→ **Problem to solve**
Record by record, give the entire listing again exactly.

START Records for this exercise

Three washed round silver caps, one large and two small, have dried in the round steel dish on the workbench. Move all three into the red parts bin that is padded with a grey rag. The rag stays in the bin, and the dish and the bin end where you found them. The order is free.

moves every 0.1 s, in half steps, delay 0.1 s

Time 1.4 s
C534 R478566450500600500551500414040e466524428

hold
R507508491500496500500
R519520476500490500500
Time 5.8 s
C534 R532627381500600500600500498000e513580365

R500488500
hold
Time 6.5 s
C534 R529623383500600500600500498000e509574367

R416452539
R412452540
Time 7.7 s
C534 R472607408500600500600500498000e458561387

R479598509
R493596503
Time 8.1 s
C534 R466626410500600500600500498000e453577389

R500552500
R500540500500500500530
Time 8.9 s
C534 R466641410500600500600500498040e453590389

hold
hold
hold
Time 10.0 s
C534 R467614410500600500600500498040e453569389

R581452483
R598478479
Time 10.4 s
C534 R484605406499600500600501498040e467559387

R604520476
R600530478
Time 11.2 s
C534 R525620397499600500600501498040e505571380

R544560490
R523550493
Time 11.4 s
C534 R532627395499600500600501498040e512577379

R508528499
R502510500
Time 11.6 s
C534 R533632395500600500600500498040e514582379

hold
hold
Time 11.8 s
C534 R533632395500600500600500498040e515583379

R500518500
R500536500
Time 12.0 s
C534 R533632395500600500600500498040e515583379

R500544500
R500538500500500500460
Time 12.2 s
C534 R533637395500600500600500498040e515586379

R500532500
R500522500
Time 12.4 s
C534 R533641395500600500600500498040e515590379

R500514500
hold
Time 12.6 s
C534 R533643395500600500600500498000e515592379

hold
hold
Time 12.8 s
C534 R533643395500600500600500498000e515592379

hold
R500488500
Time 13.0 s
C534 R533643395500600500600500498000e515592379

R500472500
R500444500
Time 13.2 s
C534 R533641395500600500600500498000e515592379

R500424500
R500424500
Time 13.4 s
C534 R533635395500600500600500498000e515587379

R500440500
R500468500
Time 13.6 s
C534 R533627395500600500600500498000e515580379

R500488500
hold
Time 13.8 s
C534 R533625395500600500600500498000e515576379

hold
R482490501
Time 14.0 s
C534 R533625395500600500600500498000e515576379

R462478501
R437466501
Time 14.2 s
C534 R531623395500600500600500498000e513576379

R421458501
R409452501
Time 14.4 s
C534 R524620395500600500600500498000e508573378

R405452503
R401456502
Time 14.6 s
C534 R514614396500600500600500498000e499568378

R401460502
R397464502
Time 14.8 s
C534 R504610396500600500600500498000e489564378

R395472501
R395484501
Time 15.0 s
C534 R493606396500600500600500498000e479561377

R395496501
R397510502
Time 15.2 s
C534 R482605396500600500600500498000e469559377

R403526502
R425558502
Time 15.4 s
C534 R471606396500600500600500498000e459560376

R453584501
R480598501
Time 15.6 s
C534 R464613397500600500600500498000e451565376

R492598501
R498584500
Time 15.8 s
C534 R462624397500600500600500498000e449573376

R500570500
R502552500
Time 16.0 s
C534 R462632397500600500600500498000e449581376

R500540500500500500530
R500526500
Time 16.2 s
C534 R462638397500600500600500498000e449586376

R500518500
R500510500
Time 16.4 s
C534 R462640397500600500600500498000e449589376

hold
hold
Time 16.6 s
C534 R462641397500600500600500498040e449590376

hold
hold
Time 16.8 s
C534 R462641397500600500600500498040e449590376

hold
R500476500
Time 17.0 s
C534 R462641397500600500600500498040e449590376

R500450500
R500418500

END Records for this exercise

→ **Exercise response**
Three washed round silver caps, one large and two small, have dried in the round steel dish on the workbench. Move all three into the red parts bin that is padded with a grey rag. The rag stays in the bin, and the dish and the bin end where you found them. The order is free.

moves every 0.1 s, in half steps, delay 0.1 s

Time 1.4 s
C534 R478566450500600500551500414040e466524428

hold
R507508491500496500500
R519520476500490500500
Time 5.8 s
C534 R532627381500600500600500498000e513580365

R500488500
hold
Time 6.5 s
C534 R529623383500600500600500498000e509574367

R416452539
R412452540
Time 7.7 s
C534 R472607408500600500600500498000e458561387

R479598509
R493596503
Time 8.1 s
C534 R466626410500600500600500498000e453577389

R500552500
R500540500500500500530
Time 8.9 s
C534 R466641410500600500600500498040e453590389

hold
hold
hold
Time 10.0 s
C534 R467614410500600500600500498040e453569389

R581452483
R598478479
Time 10.4 s
C534 R484605406499600500600501498040e467559387

R604520476
R600530478
Time 11.2 s
C534 R525620397499600500600501498040e505571380

R544560490
R523550493
Time 11.4 s
C534 R532627395499600500600501498040e512577379

R508528499
R502510500
Time 11.6 s
C534 R533632395500600500600500498040e514582379

hold
hold
Time 11.8 s
C534 R533632395500600500600500498040e515583379

R500518500
R500536500
Time 12.0 s
C534 R533632395500600500600500498040e515583379

R500544500
R500538500500500500460
Time 12.2 s
C534 R533637395500600500600500498040e515586379

R500532500
R500522500
Time 12.4 s
C534 R533641395500600500600500498040e515590379

R500514500
hold
Time 12.6 s
C534 R533643395500600500600500498000e515592379

hold
hold
Time 12.8 s
C534 R533643395500600500600500498000e515592379

hold
R500488500
Time 13.0 s
C534 R533643395500600500600500498000e515592379

R500472500
R500444500
Time 13.2 s
C534 R533641395500600500600500498000e515592379

R500424500
R500424500
Time 13.4 s
C534 R533635395500600500600500498000e515587379

R500440500
R500468500
Time 13.6 s
C534 R533627395500600500600500498000e515580379

R500488500
hold
Time 13.8 s
C534 R533625395500600500600500498000e515576379

hold
R482490501
Time 14.0 s
C534 R533625395500600500600500498000e515576379

R462478501
R437466501
Time 14.2 s
C534 R531623395500600500600500498000e513576379

R421458501
R409452501
Time 14.4 s
C534 R524620395500600500600500498000e508573378

R405452503
R401456502
Time 14.6 s
C534 R514614396500600500600500498000e499568378

R401460502
R397464502
Time 14.8 s
C534 R504610396500600500600500498000e489564378

R395472501
R395484501
Time 15.0 s
C534 R493606396500600500600500498000e479561377

R395496501
R397510502
Time 15.2 s
C534 R482605396500600500600500498000e469559377

R403526502
R425558502
Time 15.4 s
C534 R471606396500600500600500498000e459560376

R453584501
R480598501
Time 15.6 s
C534 R464613397500600500600500498000e451565376

R492598501
R498584500
Time 15.8 s
C534 R462624397500600500600500498000e449573376

R500570500
R502552500
Time 16.0 s
C534 R462632397500600500600500498000e449581376

R500540500500500500530
R500526500
Time 16.2 s
C534 R462638397500600500600500498000e449586376

R500518500
R500510500
Time 16.4 s
C534 R462640397500600500600500498000e449589376

hold
hold
Time 16.6 s
C534 R462641397500600500600500498040e449590376

hold
hold
Time 16.8 s
C534 R462641397500600500600500498040e449590376

hold
R500476500
Time 17.0 s
C534 R462641397500600500600500498040e449590376

R500450500
R500418500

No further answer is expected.